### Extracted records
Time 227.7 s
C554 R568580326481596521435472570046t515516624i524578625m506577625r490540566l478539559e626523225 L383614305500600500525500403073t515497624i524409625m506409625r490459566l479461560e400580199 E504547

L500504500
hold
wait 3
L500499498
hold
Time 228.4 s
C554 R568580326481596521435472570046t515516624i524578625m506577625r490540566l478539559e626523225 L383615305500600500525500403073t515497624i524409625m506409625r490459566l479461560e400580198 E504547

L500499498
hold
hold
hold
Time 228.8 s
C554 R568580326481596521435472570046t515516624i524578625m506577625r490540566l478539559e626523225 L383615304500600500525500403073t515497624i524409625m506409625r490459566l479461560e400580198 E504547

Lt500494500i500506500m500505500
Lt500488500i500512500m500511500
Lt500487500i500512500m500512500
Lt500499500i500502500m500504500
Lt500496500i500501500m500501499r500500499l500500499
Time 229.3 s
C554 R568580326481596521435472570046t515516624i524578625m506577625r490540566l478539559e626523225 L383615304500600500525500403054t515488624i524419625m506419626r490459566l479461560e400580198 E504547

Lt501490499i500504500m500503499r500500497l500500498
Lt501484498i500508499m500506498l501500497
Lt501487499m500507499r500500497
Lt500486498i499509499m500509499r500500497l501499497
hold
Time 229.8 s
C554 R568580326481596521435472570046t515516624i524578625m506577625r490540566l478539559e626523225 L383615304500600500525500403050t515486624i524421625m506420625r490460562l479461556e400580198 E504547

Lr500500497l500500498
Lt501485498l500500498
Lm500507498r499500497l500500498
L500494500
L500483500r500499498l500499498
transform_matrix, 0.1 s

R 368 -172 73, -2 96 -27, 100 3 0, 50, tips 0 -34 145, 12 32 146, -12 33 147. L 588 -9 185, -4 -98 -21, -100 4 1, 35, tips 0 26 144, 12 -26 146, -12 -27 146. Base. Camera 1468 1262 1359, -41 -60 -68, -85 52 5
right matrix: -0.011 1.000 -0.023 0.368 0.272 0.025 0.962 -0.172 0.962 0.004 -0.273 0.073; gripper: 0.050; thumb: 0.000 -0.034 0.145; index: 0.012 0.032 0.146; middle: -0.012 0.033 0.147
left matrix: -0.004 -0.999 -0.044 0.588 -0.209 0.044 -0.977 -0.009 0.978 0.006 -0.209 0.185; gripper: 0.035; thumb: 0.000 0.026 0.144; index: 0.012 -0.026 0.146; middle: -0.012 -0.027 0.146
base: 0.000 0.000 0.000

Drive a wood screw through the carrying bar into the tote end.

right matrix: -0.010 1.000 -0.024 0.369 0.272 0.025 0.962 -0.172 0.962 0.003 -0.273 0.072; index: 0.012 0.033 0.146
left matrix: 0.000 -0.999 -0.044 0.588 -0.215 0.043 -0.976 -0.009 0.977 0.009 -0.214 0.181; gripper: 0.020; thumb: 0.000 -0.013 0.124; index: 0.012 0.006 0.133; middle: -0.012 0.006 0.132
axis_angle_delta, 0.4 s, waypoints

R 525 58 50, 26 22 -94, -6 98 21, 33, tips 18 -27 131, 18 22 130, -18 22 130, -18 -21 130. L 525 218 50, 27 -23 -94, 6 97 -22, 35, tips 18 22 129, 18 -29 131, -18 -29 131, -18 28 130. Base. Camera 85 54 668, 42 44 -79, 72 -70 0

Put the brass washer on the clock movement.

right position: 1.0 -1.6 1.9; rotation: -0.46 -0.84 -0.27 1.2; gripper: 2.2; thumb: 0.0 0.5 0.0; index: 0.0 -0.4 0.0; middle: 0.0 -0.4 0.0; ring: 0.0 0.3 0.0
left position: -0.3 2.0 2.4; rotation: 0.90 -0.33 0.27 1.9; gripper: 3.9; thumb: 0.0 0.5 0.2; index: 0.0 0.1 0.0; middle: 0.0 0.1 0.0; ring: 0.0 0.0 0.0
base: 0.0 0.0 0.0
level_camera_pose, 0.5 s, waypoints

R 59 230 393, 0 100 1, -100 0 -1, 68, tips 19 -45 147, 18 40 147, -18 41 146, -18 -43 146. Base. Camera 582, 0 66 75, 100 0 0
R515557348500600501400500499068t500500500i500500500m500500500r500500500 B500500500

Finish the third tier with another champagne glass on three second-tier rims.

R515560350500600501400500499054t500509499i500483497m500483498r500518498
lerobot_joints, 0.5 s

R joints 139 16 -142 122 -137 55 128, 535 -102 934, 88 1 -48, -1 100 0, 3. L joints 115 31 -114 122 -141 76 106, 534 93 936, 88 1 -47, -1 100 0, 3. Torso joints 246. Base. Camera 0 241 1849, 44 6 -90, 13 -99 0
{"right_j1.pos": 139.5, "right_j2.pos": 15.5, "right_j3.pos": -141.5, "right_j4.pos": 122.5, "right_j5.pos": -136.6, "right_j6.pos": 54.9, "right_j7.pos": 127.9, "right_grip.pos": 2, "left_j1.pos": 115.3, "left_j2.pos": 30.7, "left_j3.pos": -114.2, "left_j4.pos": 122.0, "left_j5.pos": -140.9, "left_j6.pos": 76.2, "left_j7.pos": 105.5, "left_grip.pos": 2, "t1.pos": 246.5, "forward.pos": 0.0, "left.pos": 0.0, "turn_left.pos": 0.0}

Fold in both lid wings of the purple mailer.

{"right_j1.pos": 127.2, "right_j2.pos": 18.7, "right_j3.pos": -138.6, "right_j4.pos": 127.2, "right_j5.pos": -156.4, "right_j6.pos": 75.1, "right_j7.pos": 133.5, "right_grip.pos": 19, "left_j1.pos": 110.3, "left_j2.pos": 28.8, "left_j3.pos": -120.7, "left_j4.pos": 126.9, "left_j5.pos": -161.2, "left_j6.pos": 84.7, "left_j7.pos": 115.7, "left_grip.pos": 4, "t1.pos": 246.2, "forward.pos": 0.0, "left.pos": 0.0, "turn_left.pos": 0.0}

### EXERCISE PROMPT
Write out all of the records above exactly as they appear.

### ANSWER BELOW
Time 227.7 s
C554 R568580326481596521435472570046t515516624i524578625m506577625r490540566l478539559e626523225 L383614305500600500525500403073t515497624i524409625m506409625r490459566l479461560e400580199 E504547

L500504500
hold
wait 3
L500499498
hold
Time 228.4 s
C554 R568580326481596521435472570046t515516624i524578625m506577625r490540566l478539559e626523225 L383615305500600500525500403073t515497624i524409625m506409625r490459566l479461560e400580198 E504547

L500499498
hold
hold
hold
Time 228.8 s
C554 R568580326481596521435472570046t515516624i524578625m506577625r490540566l478539559e626523225 L383615304500600500525500403073t515497624i524409625m506409625r490459566l479461560e400580198 E504547

Lt500494500i500506500m500505500
Lt500488500i500512500m500511500
Lt500487500i500512500m500512500
Lt500499500i500502500m500504500
Lt500496500i500501500m500501499r500500499l500500499
Time 229.3 s
C554 R568580326481596521435472570046t515516624i524578625m506577625r490540566l478539559e626523225 L383615304500600500525500403054t515488624i524419625m506419626r490459566l479461560e400580198 E504547

Lt501490499i500504500m500503499r500500497l500500498
Lt501484498i500508499m500506498l501500497
Lt501487499m500507499r500500497
Lt500486498i499509499m500509499r500500497l501499497
hold
Time 229.8 s
C554 R568580326481596521435472570046t515516624i524578625m506577625r490540566l478539559e626523225 L383615304500600500525500403050t515486624i524421625m506420625r490460562l479461556e400580198 E504547

Lr500500497l500500498
Lt501485498l500500498
Lm500507498r499500497l500500498
L500494500
L500483500r500499498l500499498
transform_matrix, 0.1 s

R 368 -172 73, -2 96 -27, 100 3 0, 50, tips 0 -34 145, 12 32 146, -12 33 147. L 588 -9 185, -4 -98 -21, -100 4 1, 35, tips 0 26 144, 12 -26 146, -12 -27 146. Base. Camera 1468 1262 1359, -41 -60 -68, -85 52 5
right matrix: -0.011 1.000 -0.023 0.368 0.272 0.025 0.962 -0.172 0.962 0.004 -0.273 0.073; gripper: 0.050; thumb: 0.000 -0.034 0.145; index: 0.012 0.032 0.146; middle: -0.012 0.033 0.147
left matrix: -0.004 -0.999 -0.044 0.588 -0.209 0.044 -0.977 -0.009 0.978 0.006 -0.209 0.185; gripper: 0.035; thumb: 0.000 0.026 0.144; index: 0.012 -0.026 0.146; middle: -0.012 -0.027 0.146
base: 0.000 0.000 0.000

Drive a wood screw through the carrying bar into the tote end.

right matrix: -0.010 1.000 -0.024 0.369 0.272 0.025 0.962 -0.172 0.962 0.003 -0.273 0.072; index: 0.012 0.033 0.146
left matrix: 0.000 -0.999 -0.044 0.588 -0.215 0.043 -0.976 -0.009 0.977 0.009 -0.214 0.181; gripper: 0.020; thumb: 0.000 -0.013 0.124; index: 0.012 0.006 0.133; middle: -0.012 0.006 0.132
axis_angle_delta, 0.4 s, waypoints

R 525 58 50, 26 22 -94, -6 98 21, 33, tips 18 -27 131, 18 22 130, -18 22 130, -18 -21 130. L 525 218 50, 27 -23 -94, 6 97 -22, 35, tips 18 22 129, 18 -29 131, -18 -29 131, -18 28 130. Base. Camera 85 54 668, 42 44 -79, 72 -70 0

Put the brass washer on the clock movement.

right position: 1.0 -1.6 1.9; rotation: -0.46 -0.84 -0.27 1.2; gripper: 2.2; thumb: 0.0 0.5 0.0; index: 0.0 -0.4 0.0; middle: 0.0 -0.4 0.0; ring: 0.0 0.3 0.0
left position: -0.3 2.0 2.4; rotation: 0.90 -0.33 0.27 1.9; gripper: 3.9; thumb: 0.0 0.5 0.2; index: 0.0 0.1 0.0; middle: 0.0 0.1 0.0; ring: 0.0 0.0 0.0
base: 0.0 0.0 0.0
level_camera_pose, 0.5 s, waypoints

R 59 230 393, 0 100 1, -100 0 -1, 68, tips 19 -45 147, 18 40 147, -18 41 146, -18 -43 146. Base. Camera 582, 0 66 75, 100 0 0
R515557348500600501400500499068t500500500i500500500m500500500r500500500 B500500500

Finish the third tier with another champagne glass on three second-tier rims.

R515560350500600501400500499054t500509499i500483497m500483498r500518498
lerobot_joints, 0.5 s

R joints 139 16 -142 122 -137 55 128, 535 -102 934, 88 1 -48, -1 100 0, 3. L joints 115 31 -114 122 -141 76 106, 534 93 936, 88 1 -47, -1 100 0, 3. Torso joints 246. Base. Camera 0 241 1849, 44 6 -90, 13 -99 0
{"right_j1.pos": 139.5, "right_j2.pos": 15.5, "right_j3.pos": -141.5, "right_j4.pos": 122.5, "right_j5.pos": -136.6, "right_j6.pos": 54.9, "right_j7.pos": 127.9, "right_grip.pos": 2, "left_j1.pos": 115.3, "left_j2.pos": 30.7, "left_j3.pos": -114.2, "left_j4.pos": 122.0, "left_j5.pos": -140.9, "left_j6.pos": 76.2, "left_j7.pos": 105.5, "left_grip.pos": 2, "t1.pos": 246.5, "forward.pos": 0.0, "left.pos": 0.0, "turn_left.pos": 0.0}

Fold in both lid wings of the purple mailer.

{"right_j1.pos": 127.2, "right_j2.pos": 18.7, "right_j3.pos": -138.6, "right_j4.pos": 127.2, "right_j5.pos": -156.4, "right_j6.pos": 75.1, "right_j7.pos": 133.5, "right_grip.pos": 19, "left_j1.pos": 110.3, "left_j2.pos": 28.8, "left_j3.pos": -120.7, "left_j4.pos": 126.9, "left_j5.pos": -161.2, "left_j6.pos": 84.7, "left_j7.pos": 115.7, "left_grip.pos": 4, "t1.pos": 246.2, "forward.pos": 0.0, "left.pos": 0.0, "turn_left.pos": 0.0}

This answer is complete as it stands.